University of Alabama at Birmingham Hoover, AL, United States
Jeffrey Curtis1, Yujie Su2, Michael george3, Cassie Clinton2, Patrick Stewart4, Tim Buekelman5 and Fenglong Xie2, 1Division of Clinical Immunology & Rheumatology, University of Alabama at Birmingham, Birmingham, AL, 2University of Alabama at Birmingham, Birmingham, AL, 3UPENN, Philadelphia, PA, 4Bendcare, Boca Raton, FL, 5FASTER, Hoover, AL
Background/Purpose: New user designs are standard in many pharmacoepidemiology studies, but a first prescription appearance in electronic health record (EHR) data may not always represent a new medication start. The optimal implementation of new user designs in single-specialty EHR data is unknown.
Methods: We identified patients with new prescriptions for biologics or janus kinase inhibitors (JAKi) for RA or spondyloarthritis ordered by rheumatologists in the Illumination Health Real-World Evidence Platform (EHR data) linked to either fee-for-service Medicare or commercial health plan data (claims data). The first prescription observed in the EHR data for each medication anchored the index date. Drugs reported by the patient as part of medication reconciliation (one of the most adopted quality measures, MIPS #130) that preceded the first observed prescription in the EHR data were excluded. We tested 6 new user definitions that required a rheumatologist office visit, any prescription in the EHR data, or both, occurring in the EHR ≥ 12, or ≥ 24 months prior to index. We evaluated the positive predictive values (PPV) of the EHR new user definitions using an absence of previous prescription fills in claims data as the gold standard for determining whether prescriptions were truly new medication starts, using a 12-month baseline period and also an "all-available" lookback period prior to index (minimum of 12 months). For reference purposes, we also evaluated the amount of misclassification occurring if patient reported medications were not excluded.

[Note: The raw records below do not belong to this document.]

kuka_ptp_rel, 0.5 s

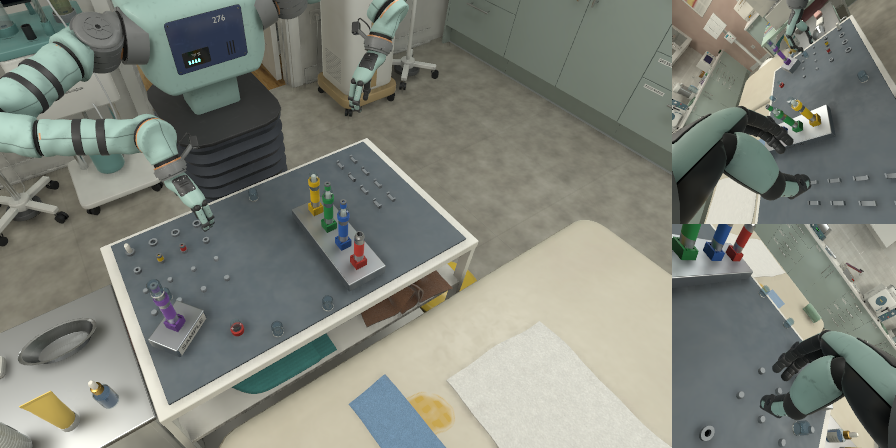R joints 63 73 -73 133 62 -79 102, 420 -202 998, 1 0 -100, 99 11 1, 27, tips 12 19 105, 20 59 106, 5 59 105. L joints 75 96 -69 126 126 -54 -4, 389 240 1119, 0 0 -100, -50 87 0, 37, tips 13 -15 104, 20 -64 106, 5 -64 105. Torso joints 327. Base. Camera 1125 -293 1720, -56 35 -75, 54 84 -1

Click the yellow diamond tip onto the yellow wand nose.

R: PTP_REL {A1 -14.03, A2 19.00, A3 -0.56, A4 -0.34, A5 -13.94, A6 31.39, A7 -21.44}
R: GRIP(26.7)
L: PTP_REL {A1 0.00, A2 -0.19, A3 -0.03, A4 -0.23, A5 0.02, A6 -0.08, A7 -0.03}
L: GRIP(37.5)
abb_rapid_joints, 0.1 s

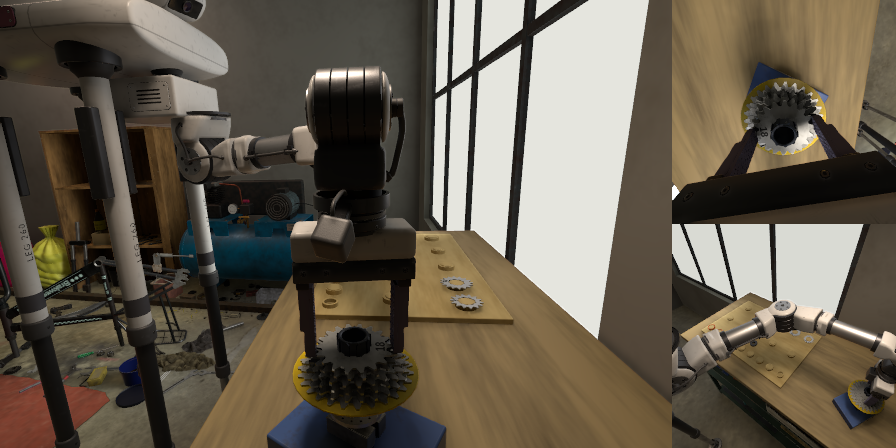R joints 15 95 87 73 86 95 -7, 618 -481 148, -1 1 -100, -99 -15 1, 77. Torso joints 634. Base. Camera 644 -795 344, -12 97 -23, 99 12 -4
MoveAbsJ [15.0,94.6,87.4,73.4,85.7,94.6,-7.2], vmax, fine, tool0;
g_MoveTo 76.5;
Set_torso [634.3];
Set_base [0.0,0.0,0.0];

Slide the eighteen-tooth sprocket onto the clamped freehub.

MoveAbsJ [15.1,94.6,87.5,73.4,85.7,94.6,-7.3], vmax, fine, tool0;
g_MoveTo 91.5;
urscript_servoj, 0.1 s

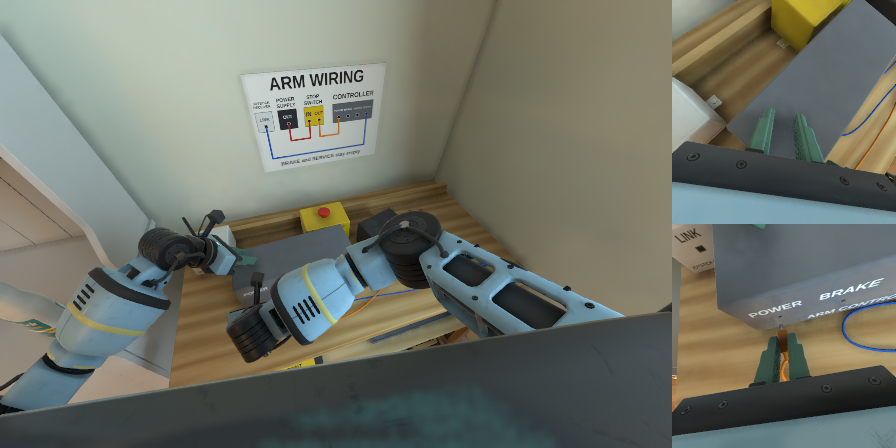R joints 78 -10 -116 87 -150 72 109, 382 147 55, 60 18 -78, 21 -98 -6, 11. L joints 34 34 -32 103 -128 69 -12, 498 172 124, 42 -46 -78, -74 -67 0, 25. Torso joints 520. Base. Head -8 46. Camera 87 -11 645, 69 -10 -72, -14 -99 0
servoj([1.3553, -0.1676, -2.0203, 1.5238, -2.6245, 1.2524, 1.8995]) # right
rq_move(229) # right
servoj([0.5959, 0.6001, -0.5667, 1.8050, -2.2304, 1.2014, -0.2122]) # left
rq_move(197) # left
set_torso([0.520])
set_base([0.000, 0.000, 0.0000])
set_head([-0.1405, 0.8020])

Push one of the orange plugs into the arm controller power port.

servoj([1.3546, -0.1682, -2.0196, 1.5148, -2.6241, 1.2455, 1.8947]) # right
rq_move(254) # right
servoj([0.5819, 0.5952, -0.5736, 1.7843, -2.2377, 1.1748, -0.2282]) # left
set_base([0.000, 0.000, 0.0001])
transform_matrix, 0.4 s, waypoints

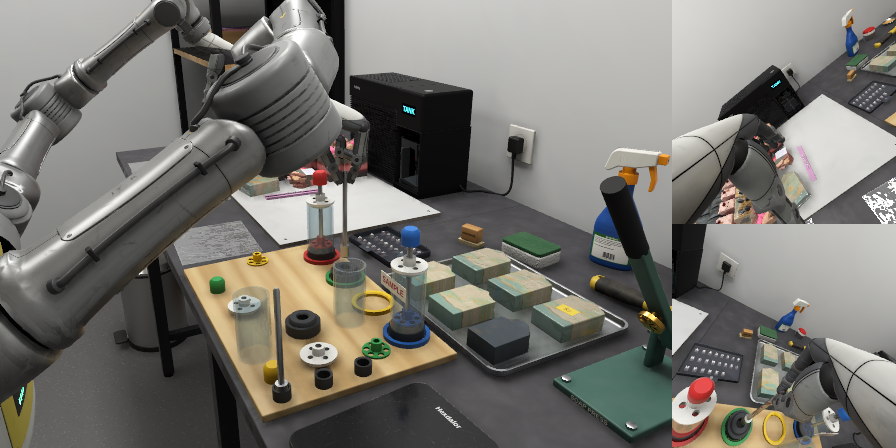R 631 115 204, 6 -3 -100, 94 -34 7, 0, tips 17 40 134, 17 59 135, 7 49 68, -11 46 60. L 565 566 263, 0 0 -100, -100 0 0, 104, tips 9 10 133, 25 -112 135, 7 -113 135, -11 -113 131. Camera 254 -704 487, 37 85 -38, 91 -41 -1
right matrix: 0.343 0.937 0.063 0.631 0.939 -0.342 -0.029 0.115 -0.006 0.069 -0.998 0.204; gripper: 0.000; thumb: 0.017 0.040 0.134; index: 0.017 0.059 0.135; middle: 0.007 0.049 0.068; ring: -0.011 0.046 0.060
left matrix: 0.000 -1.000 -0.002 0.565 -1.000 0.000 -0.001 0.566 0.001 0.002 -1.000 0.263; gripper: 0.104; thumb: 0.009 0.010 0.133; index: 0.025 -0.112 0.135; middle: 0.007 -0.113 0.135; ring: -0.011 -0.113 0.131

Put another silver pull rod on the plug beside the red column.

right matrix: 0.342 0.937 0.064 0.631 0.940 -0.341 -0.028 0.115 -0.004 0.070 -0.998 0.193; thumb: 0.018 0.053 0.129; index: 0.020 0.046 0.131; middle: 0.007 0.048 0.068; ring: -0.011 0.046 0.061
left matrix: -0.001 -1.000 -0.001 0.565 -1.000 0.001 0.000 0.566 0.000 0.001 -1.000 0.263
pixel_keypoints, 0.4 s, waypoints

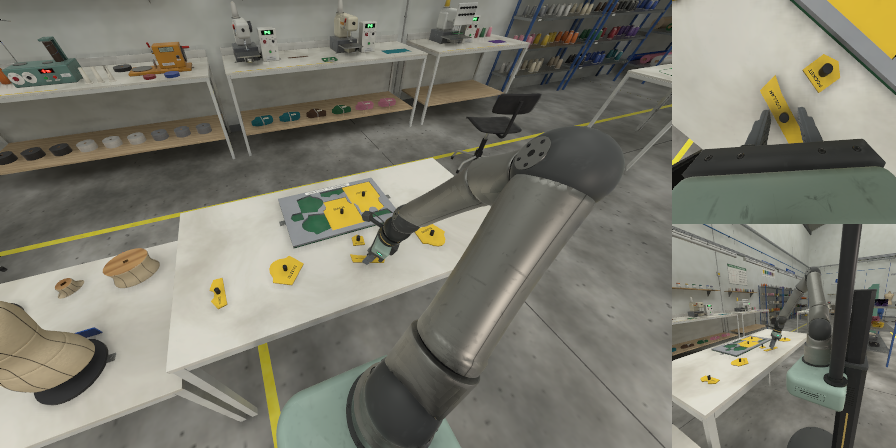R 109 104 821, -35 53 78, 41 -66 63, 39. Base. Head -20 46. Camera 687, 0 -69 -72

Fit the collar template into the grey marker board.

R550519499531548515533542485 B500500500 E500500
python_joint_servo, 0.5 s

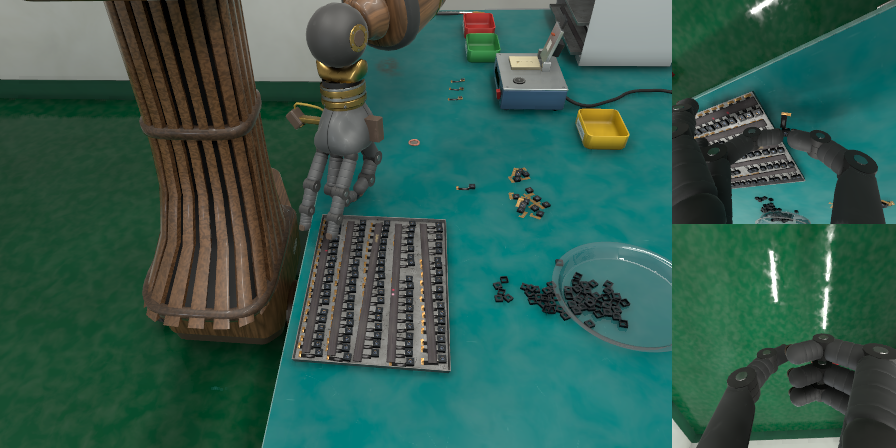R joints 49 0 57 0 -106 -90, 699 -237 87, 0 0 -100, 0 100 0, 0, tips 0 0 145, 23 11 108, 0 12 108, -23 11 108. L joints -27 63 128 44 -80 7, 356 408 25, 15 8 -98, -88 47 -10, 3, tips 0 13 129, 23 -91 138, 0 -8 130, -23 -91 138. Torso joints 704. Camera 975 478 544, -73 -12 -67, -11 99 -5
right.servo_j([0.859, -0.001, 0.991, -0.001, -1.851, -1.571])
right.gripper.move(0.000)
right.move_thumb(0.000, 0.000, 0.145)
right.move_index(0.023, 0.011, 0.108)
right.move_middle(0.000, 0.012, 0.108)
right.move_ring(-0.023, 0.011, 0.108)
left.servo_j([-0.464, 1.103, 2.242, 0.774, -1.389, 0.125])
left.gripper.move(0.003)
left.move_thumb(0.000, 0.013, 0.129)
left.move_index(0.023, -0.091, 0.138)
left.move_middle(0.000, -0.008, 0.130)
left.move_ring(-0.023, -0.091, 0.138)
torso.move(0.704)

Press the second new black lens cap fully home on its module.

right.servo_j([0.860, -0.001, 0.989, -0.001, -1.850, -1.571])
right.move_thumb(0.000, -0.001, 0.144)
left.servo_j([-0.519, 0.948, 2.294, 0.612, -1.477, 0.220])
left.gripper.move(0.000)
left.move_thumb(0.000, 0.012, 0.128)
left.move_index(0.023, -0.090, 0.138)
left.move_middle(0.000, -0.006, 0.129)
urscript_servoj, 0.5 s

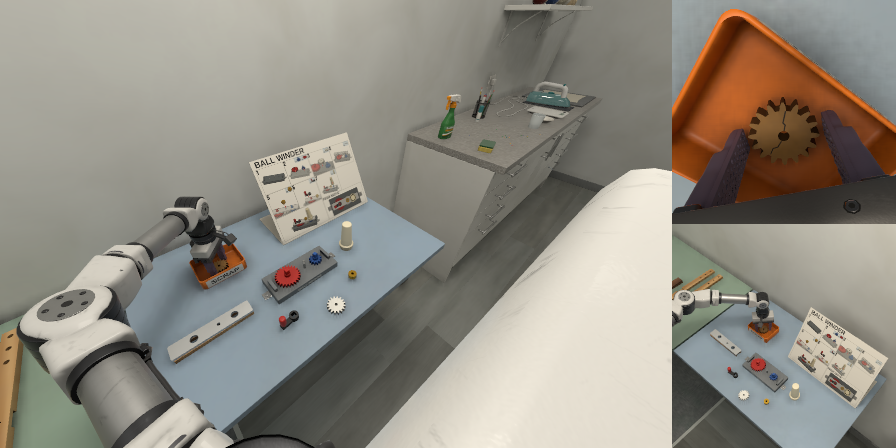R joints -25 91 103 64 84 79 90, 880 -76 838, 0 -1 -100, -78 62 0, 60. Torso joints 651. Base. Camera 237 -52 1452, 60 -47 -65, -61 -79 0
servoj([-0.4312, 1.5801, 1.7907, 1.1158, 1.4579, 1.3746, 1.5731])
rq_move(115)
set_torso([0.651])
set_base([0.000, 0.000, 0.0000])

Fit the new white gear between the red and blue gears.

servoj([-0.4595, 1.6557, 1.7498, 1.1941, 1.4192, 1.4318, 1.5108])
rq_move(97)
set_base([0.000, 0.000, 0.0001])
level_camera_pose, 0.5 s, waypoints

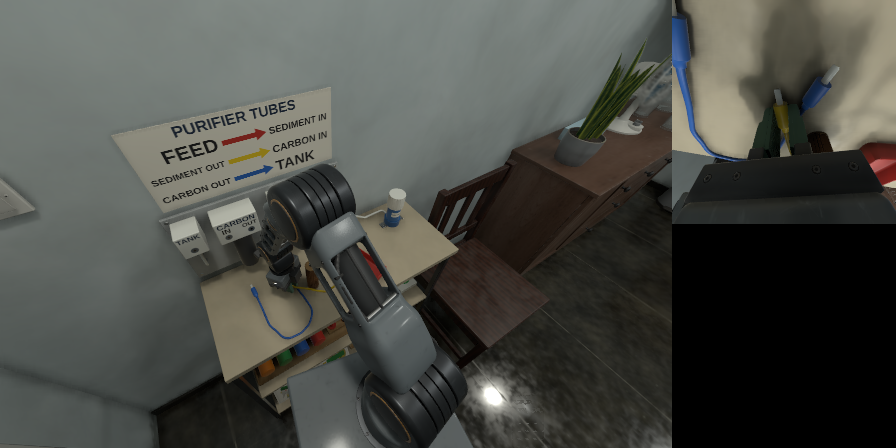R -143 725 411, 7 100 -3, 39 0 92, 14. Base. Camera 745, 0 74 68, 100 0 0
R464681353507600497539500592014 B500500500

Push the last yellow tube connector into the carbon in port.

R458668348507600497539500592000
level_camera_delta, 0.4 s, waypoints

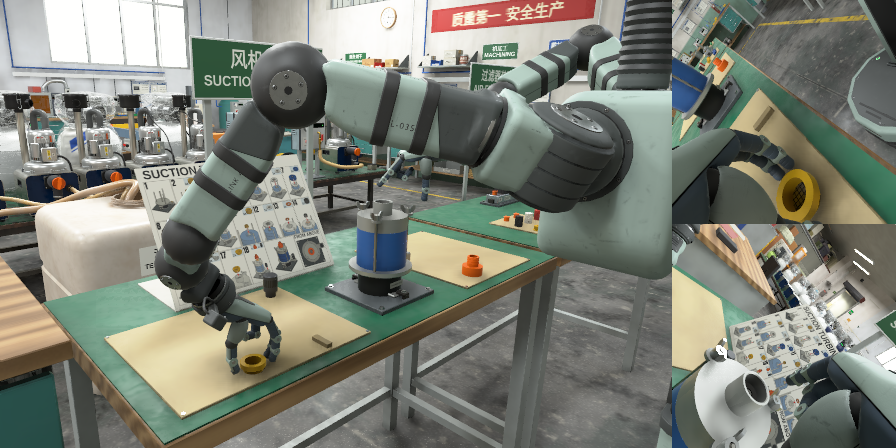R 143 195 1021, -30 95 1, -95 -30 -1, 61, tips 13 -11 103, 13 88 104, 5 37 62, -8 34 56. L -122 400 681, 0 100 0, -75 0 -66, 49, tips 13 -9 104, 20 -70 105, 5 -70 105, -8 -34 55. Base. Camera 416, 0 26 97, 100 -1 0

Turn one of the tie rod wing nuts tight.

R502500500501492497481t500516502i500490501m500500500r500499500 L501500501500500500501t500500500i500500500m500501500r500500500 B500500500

Results: There were 7,478 medication initiations in patients linked to Medicare (mean[SD] patient age 69.6[10.4] years, 78.7% women) and 1,981 in patients linked to commercial claims (mean[SD] patient age 64.9[12.6] years, 78.6% women). Most patients in the cohort (81% Medicare, 75% Commercial) had RA. In Medicare and commercial health plan data, the mean(SD) years of prior claims data was 5.8(3.7) (Medicare) and 4.8(3.2) (commercial), and patients had previously filled a mean(SD) of 0.9(1.1) and 0.9(1.0) biologics or tsDMARDs, respectively. The PPVs of the 6 new user definitions ranged from 85-98% vs a fixed 12m claims-based gold standard, and 86-93% vs an "all-available data" claims-based gold standard in Medicare-linked patients (Table). PPVs ranged from 95-97% (vs fixed 12m claims-based gold standard) and 92-95% (vs all-available claims-based gold standard) in commercially insured patients. Compared to an EHR new user definition that only required a rheumatologist visit ≥12 months before new medication use, requiring both visits and medications, or using 24-month EHR baseline, increased PPVs by only 1-3% in both datasets with appreciable loss in sample size.
Conclusion: A new user definition for EHR data that requires ≥1 rheumatologist visit at least 12 months before first drug mention is a valid approach to identify new medication users. Although less accurate, excluding medications based only on patient-reported medication information collected during medication reconciliation also showed good performance with increased sample size.
Disclosures: J. Curtis, Amgen, Bristol-Myers Squibb (BMS), CorEvitas, IlluminationHealth, Janssen, Lilly, Myriad, Novartis, Pfizer, Sanofi, UCB, Aqtual, Bendcare, FASTER, GlaxoSmithKlein (GSK), Labcorp, Scipher, Setpoint, United Rheumatology, AbbVie, ArthritisPower; Y. Su, None; M. george, AbbVie/Abbott, GlaxoSmithKlein(GSK); C. Clinton, None; P. Stewart, None; T. Buekelman, UCB, Novartis; F. Xie, Bendcare.